Mass. AG Seeks to Close Loophole in Drunk-Driving Law

June 4, 2012

Massachusetts Attorney General Martha Coakley and state lawmakers are seeking to close a loophole in the state’s drunk-driving law (Melanie’s Law) that was brought to light in a recent court decision.

Responding to a Supreme Judicial Court decision issued on May 17, Attorney General Coakley, State Senator Katherine Clark (D-Melrose), and House Judiciary Chairman Eugene O’Flaherty (D-Charlestown) announced on May 20 that they are taking action to close the loophole in an effort to toughen the laws against repeat drunk drivers.

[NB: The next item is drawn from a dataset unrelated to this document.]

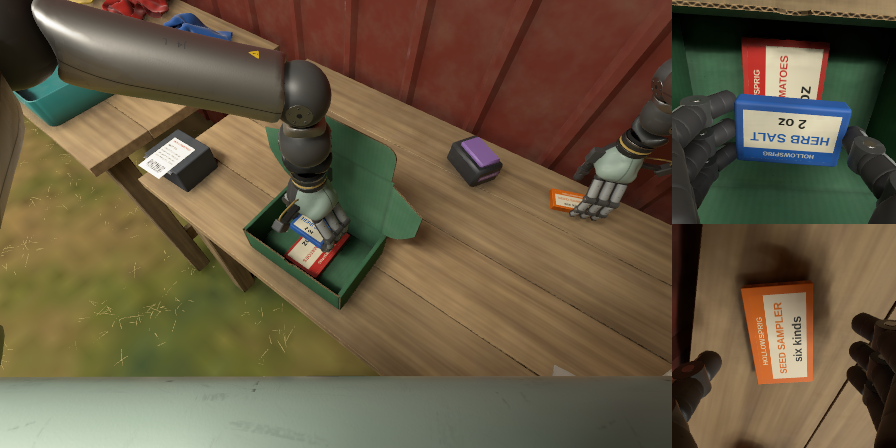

In the case of Souza v. Registrar of Motor Vehicles, the Massachusetts Supreme Judicial Court, the state’s highest court, had ruled that a “continuance without a finding” was not considered a “conviction” under the law governing license suspension for individuals who refuse to submit to a so-called “breath test” after being arrested for operating under the influence. This distinction is significant because the length of suspension depends on the individual’s prior convictions for operating under the influence.

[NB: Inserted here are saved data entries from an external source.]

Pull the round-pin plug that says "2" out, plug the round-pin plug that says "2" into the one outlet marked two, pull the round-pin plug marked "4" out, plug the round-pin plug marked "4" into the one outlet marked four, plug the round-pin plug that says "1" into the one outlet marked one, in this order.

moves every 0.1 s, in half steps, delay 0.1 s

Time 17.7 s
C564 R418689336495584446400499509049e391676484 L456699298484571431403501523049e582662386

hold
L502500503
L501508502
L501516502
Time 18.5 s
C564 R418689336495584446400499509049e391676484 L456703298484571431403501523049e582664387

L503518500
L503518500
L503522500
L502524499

To close this loophole, Attorney General Coakley, Senator Clark, and Chairman O’Flaherty have proposed two changes to the law. First, the proposal would amend the definition of “conviction” to include individuals who admit to sufficient facts for a finding of guilty, directly addressing the problem in Souza where a similar admission was not considered to be a conviction. Additionally, the proposal would consider as a first offense, for purposes of the breath test refusal, those situations where an individual has been referred to an alcohol or substance abuse treatment program as a result of a previous OUI prosecution.